Thapar e seus companheiros foram o primeiro grupo de pesquisadores estrangeiros a acessar o sítio Maijishan. Esculpidas em penhascos íngremes, as cavernas continham centenas de murais e esculturas budistas criadas ao longo de um milênio. Eles eram "como museus de pinturas chinesas": oferecendo algo como um lapso de tempo histórico de como as primeiras representações da vida de Buda da era Gandhara foram gradualmente adaptadas à paisagem chinesa. Todas as noites, o grupo descia do “céu” em frágeis escadas de madeira, às vezes com quase cem metros de comprimento. De volta ao mosteiro à luz de velas, enquanto lobos e ursos vagavam do lado de fora, suas experiências foram igualmente surpreendentes: ouvimos falar de soldados chineses em férias cantando canções folclóricas cossacas captadas do coro do Exército Vermelho russo em turnê; um monge-chefe brindando à ponta da bomba de hidrogênio; um guarda tocando discos folclóricos arranhados, apresentando um cover chinês de "Aawara Hoon", a música-título do último sucesso de Raj Kapoor. Enquanto isso, em Dunhuang, o grupo descobre que os exploradores ocidentais do início do século XX vandalizaram e roubaram numerosos murais, pinturas e manuscritos das "Cavernas dos Mil Budas". Em 1920, os russos brancos fugindo dos bolcheviques encontraram refúgio nessas mesmas cavernas e passaram seus dias extraindo ouro das obras de arte.

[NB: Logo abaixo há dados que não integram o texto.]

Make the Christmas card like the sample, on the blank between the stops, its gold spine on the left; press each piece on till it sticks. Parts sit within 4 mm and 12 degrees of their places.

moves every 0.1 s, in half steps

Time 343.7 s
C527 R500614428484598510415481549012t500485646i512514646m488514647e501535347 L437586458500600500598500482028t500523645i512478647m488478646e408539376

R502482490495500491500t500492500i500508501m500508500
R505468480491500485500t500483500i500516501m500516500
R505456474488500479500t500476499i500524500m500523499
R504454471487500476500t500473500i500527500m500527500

O fio do presente une essas linhas do tempo em proliferação. Em 1957, a revolução chinesa começou a desmoronar. Pouco antes da chegada de Thapar, Mao efetivamente encerrou a Campanha das Cem Flores. Sua distinção fundamental entre “flores perfumadas” e “ervas venenosas” havia, em vez disso, impulsionado uma brutal “campanha antidireitista”. Enquanto isso, apesar da forte resistência, o PCC ainda estava promovendo sua malfadada campanha pela coletivização rural. Chegando a Pequim, Thapar nota fugazmente as onipresentes “caricaturas e declarações brilhantes e ousadas”, retratando os chamados “direitistas” como cobras venenosas. Nas semanas seguintes, sua solidariedade com os maoístas foi severamente testada pelas contínuas restrições à liberdade intelectual (ela ficou muito perturbada com o caso da romancista feminista Ling Ding, que havia sido denunciada e exilada). Apesar dos encontros calorosos com os habitantes locais, ela recebeu as cooperativas da aldeia com uma mistura de desconfiança cautelosa ("Deveríamos acreditar que antes de 1951 a produção era baixa, em 1954 aumentou pela metade e em 1956 dobrou?") e cinismo aberto ("Perguntei um tanto timidamente se eles haviam tentado alguma experiência nos moldes de Lysenko na Rússia"). Ao retornar a Pequim, ela foi informada de que o professor Xiang Da, uma autoridade em Dunhuang, estava muito ocupado para encontrá-la, apenas para descobrir por uma reportagem de jornal que ele já havia sido acusado de direitista no mês passado. Logo a China seria totalmente transformada pelo Grande Salto Adiante e pela malfadada divisão sino-soviética. A Guerra Sino-Indiana de 1962 sobre suas fronteiras fecharia a cortina de uma amizade descolonial de curta duração.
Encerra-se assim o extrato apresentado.